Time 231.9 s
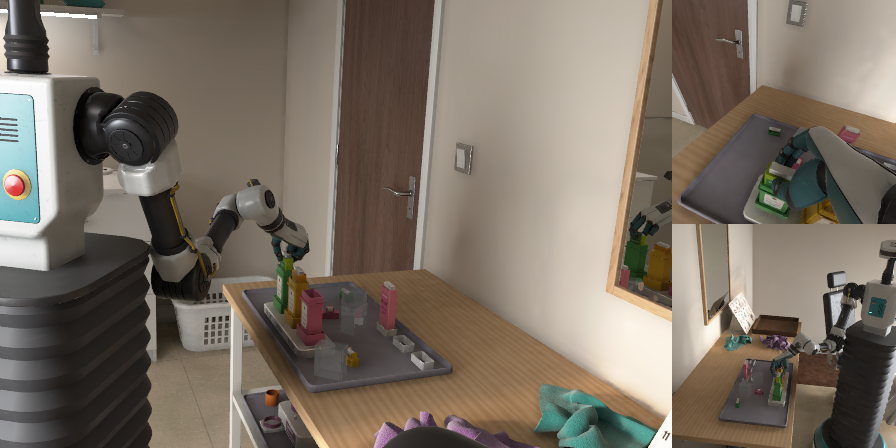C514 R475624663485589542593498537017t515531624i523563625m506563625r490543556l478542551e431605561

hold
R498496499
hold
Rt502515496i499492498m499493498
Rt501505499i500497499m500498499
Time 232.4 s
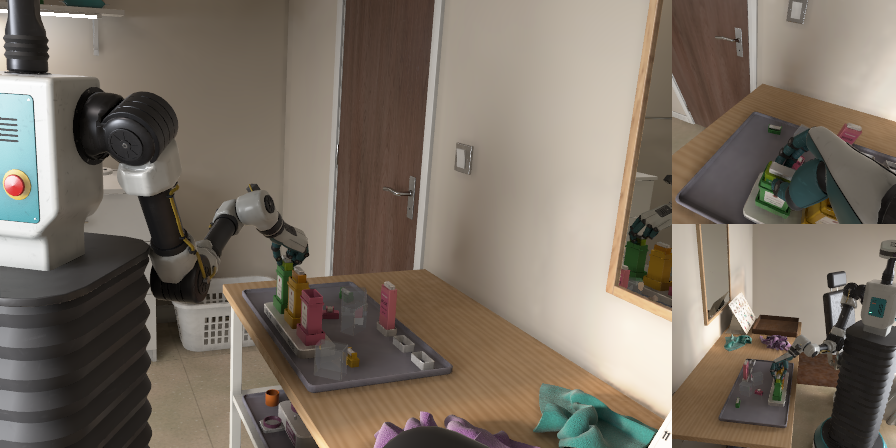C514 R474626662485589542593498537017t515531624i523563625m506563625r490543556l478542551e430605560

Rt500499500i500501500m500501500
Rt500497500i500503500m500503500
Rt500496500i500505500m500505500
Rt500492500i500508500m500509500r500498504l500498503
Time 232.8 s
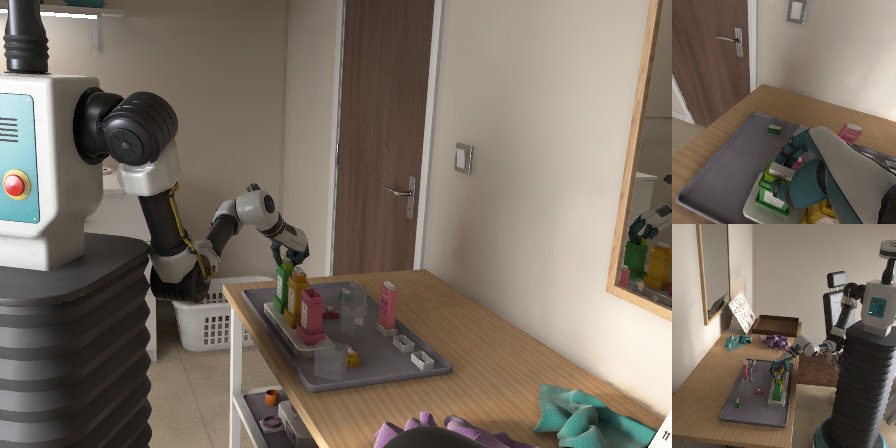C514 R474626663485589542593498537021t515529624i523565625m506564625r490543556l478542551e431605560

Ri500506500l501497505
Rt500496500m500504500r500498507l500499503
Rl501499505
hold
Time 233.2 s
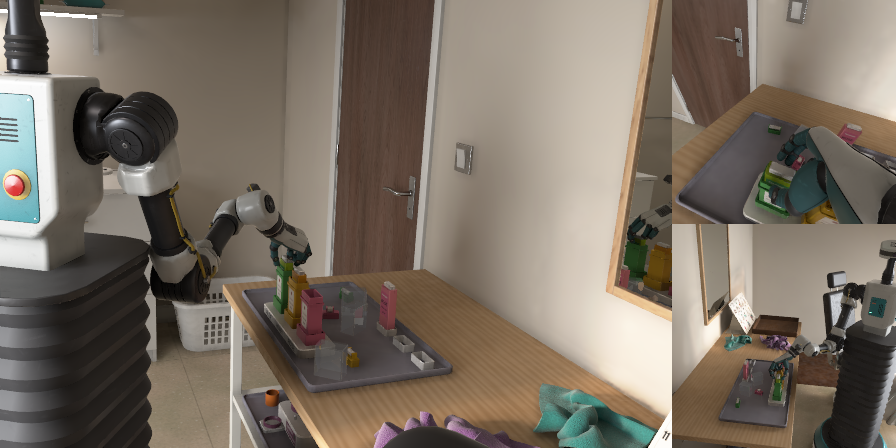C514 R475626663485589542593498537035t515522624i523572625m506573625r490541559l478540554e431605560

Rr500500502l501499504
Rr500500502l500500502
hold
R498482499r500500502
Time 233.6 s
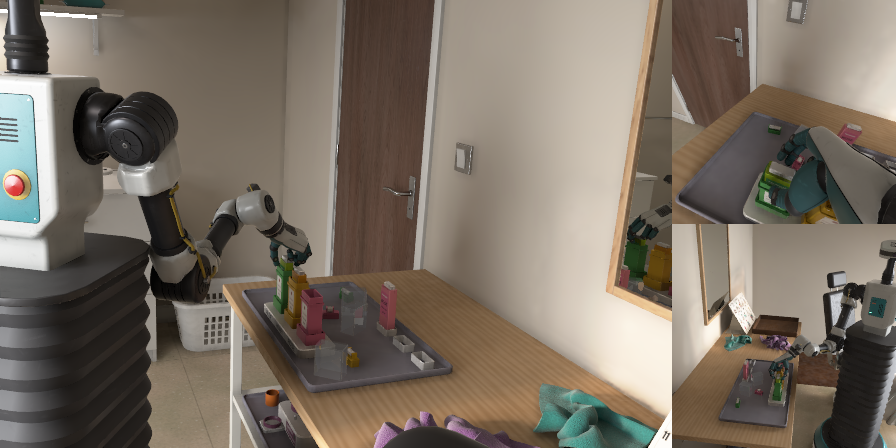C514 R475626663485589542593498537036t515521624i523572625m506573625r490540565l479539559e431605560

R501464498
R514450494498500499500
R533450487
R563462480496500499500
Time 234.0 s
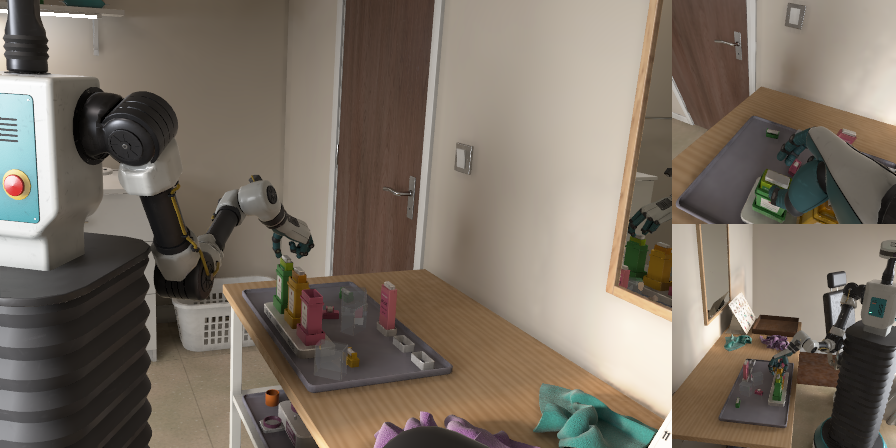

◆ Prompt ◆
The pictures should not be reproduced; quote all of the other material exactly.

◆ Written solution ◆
Time 231.9 s
C514 R475624663485589542593498537017t515531624i523563625m506563625r490543556l478542551e431605561

hold
R498496499
hold
Rt502515496i499492498m499493498
Rt501505499i500497499m500498499
Time 232.4 s
C514 R474626662485589542593498537017t515531624i523563625m506563625r490543556l478542551e430605560

Rt500499500i500501500m500501500
Rt500497500i500503500m500503500
Rt500496500i500505500m500505500
Rt500492500i500508500m500509500r500498504l500498503
Time 232.8 s
C514 R474626663485589542593498537021t515529624i523565625m506564625r490543556l478542551e431605560

Ri500506500l501497505
Rt500496500m500504500r500498507l500499503
Rl501499505
hold
Time 233.2 s
C514 R475626663485589542593498537035t515522624i523572625m506573625r490541559l478540554e431605560

Rr500500502l501499504
Rr500500502l500500502
hold
R498482499r500500502
Time 233.6 s
C514 R475626663485589542593498537036t515521624i523572625m506573625r490540565l479539559e431605560

R501464498
R514450494498500499500
R533450487
R563462480496500499500
Time 234.0 s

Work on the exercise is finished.